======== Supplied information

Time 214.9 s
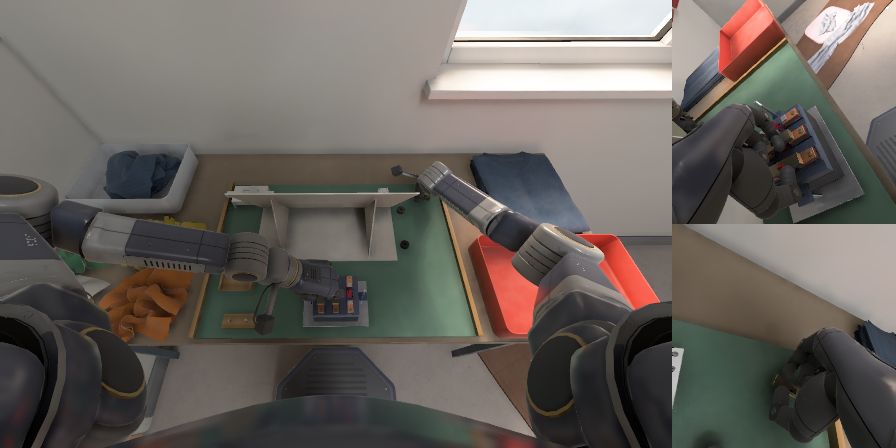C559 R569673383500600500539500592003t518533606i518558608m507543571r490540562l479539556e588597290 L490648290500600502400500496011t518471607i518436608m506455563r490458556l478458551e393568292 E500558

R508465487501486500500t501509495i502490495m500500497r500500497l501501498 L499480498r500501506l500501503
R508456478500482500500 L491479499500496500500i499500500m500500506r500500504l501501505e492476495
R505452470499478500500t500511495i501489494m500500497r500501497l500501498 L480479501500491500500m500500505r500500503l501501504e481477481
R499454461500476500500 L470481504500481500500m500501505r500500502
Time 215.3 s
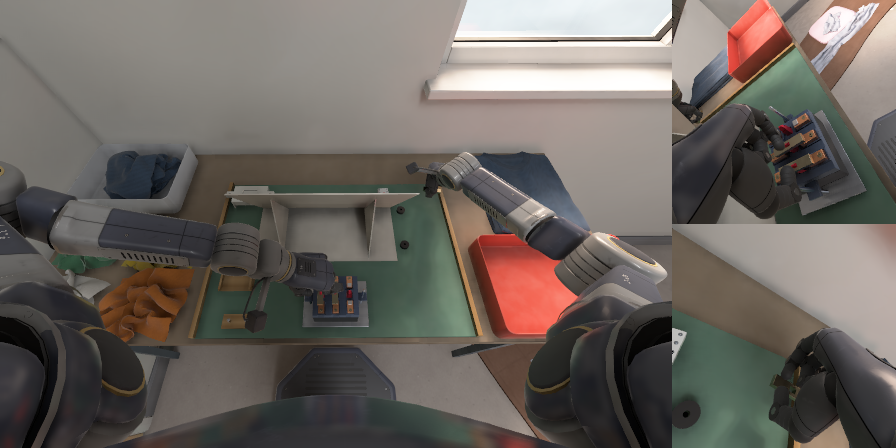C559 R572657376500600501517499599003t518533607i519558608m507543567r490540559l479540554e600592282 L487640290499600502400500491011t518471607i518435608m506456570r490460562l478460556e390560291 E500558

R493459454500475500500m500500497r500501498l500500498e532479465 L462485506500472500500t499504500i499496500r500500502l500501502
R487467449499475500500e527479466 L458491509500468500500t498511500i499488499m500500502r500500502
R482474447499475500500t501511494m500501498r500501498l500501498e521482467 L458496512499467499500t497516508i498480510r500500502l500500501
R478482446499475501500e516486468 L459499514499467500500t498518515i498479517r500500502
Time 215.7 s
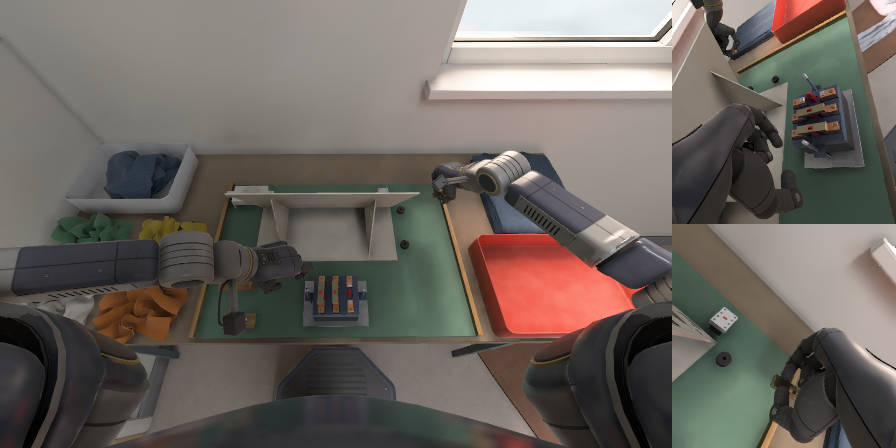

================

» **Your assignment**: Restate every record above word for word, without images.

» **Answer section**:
Time 214.9 s
C559 R569673383500600500539500592003t518533606i518558608m507543571r490540562l479539556e588597290 L490648290500600502400500496011t518471607i518436608m506455563r490458556l478458551e393568292 E500558

R508465487501486500500t501509495i502490495m500500497r500500497l501501498 L499480498r500501506l500501503
R508456478500482500500 L491479499500496500500i499500500m500500506r500500504l501501505e492476495
R505452470499478500500t500511495i501489494m500500497r500501497l500501498 L480479501500491500500m500500505r500500503l501501504e481477481
R499454461500476500500 L470481504500481500500m500501505r500500502
Time 215.3 s
C559 R572657376500600501517499599003t518533607i519558608m507543567r490540559l479540554e600592282 L487640290499600502400500491011t518471607i518435608m506456570r490460562l478460556e390560291 E500558

R493459454500475500500m500500497r500501498l500500498e532479465 L462485506500472500500t499504500i499496500r500500502l500501502
R487467449499475500500e527479466 L458491509500468500500t498511500i499488499m500500502r500500502
R482474447499475500500t501511494m500501498r500501498l500501498e521482467 L458496512499467499500t497516508i498480510r500500502l500500501
R478482446499475501500e516486468 L459499514499467500500t498518515i498479517r500500502
Time 215.7 s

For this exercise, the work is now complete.